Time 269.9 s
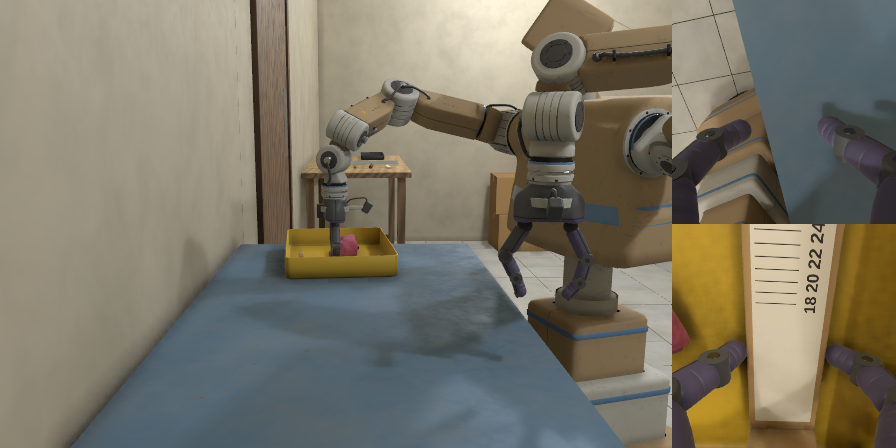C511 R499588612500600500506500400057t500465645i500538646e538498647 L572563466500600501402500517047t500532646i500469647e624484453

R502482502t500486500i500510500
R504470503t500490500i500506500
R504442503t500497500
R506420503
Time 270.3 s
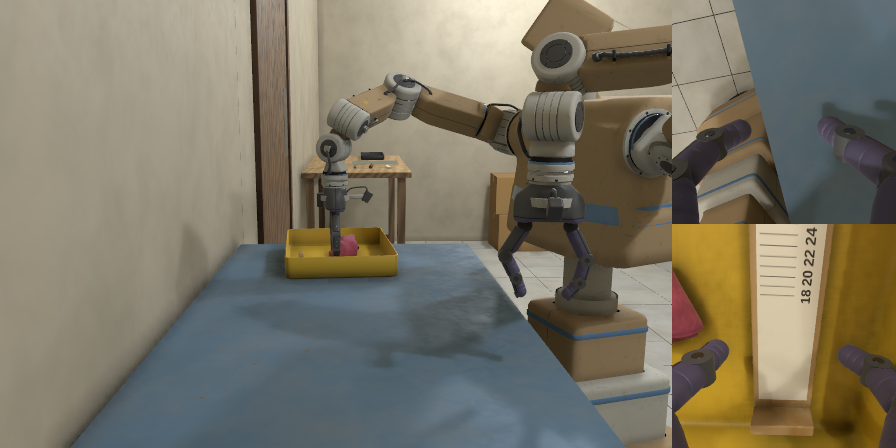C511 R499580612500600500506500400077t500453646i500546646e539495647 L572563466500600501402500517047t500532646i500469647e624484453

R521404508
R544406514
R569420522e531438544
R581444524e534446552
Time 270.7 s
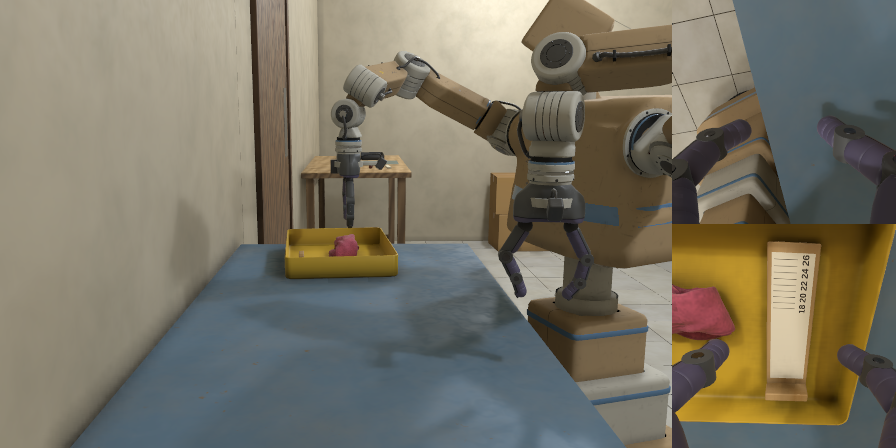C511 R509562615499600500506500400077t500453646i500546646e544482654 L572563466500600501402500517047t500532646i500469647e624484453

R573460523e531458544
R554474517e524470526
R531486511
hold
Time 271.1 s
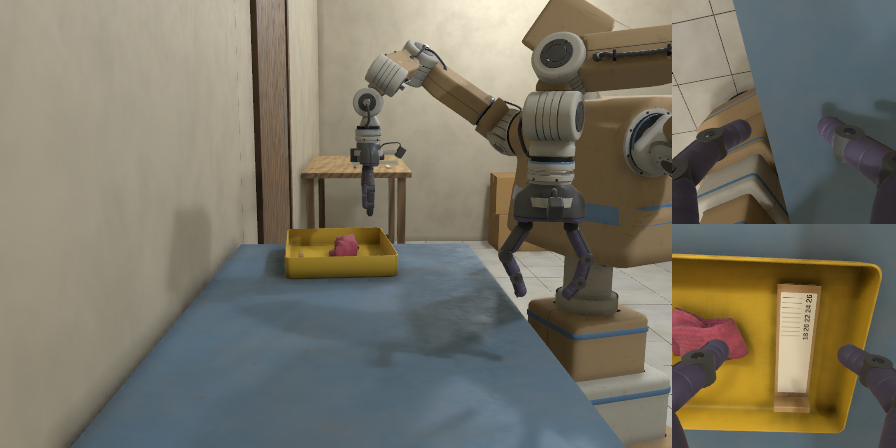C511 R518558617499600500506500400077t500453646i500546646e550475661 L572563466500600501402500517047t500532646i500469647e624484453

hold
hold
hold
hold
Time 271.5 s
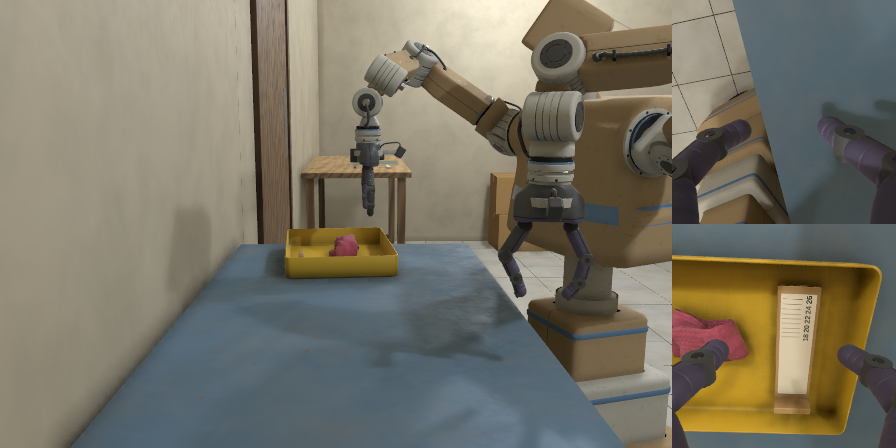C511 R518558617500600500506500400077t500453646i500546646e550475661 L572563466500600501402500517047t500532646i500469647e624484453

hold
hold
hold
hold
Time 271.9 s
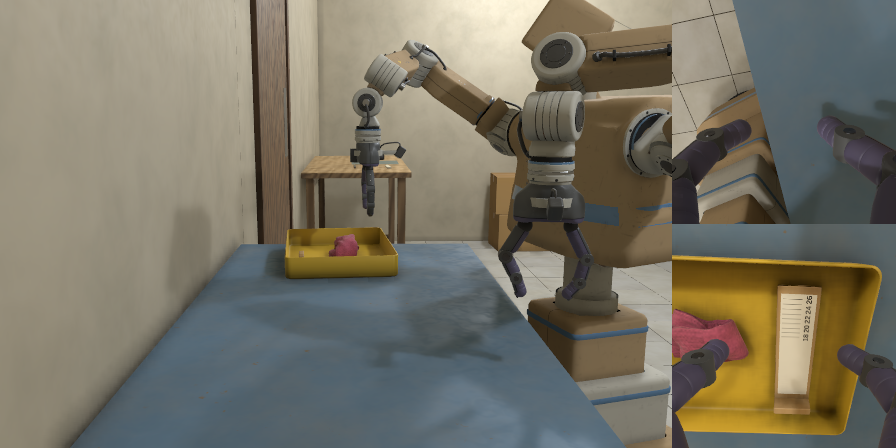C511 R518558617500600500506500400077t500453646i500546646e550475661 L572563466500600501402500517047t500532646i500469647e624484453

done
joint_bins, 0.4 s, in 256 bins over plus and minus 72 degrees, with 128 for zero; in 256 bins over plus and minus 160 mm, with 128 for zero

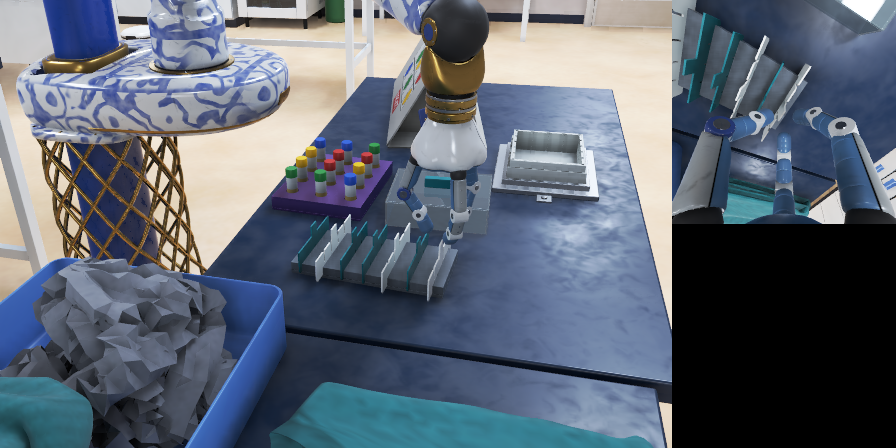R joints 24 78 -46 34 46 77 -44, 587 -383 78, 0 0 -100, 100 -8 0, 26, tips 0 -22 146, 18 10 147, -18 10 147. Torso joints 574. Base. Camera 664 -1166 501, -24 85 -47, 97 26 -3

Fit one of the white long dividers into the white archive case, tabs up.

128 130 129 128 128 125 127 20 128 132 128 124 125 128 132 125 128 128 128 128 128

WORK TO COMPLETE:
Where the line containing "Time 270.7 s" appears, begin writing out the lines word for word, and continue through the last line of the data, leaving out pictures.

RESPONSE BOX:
Time 270.7 s
C511 R509562615499600500506500400077t500453646i500546646e544482654 L572563466500600501402500517047t500532646i500469647e624484453

R573460523e531458544
R554474517e524470526
R531486511
hold
Time 271.1 s
C511 R518558617499600500506500400077t500453646i500546646e550475661 L572563466500600501402500517047t500532646i500469647e624484453

hold
hold
hold
hold
Time 271.5 s
C511 R518558617500600500506500400077t500453646i500546646e550475661 L572563466500600501402500517047t500532646i500469647e624484453

hold
hold
hold
hold
Time 271.9 s
C511 R518558617500600500506500400077t500453646i500546646e550475661 L572563466500600501402500517047t500532646i500469647e624484453

done
joint_bins, 0.4 s, in 256 bins over plus and minus 72 degrees, with 128 for zero; in 256 bins over plus and minus 160 mm, with 128 for zero

R joints 24 78 -46 34 46 77 -44, 587 -383 78, 0 0 -100, 100 -8 0, 26, tips 0 -22 146, 18 10 147, -18 10 147. Torso joints 574. Base. Camera 664 -1166 501, -24 85 -47, 97 26 -3

Fit one of the white long dividers into the white archive case, tabs up.

128 130 129 128 128 125 127 20 128 132 128 124 125 128 132 125 128 128 128 128 128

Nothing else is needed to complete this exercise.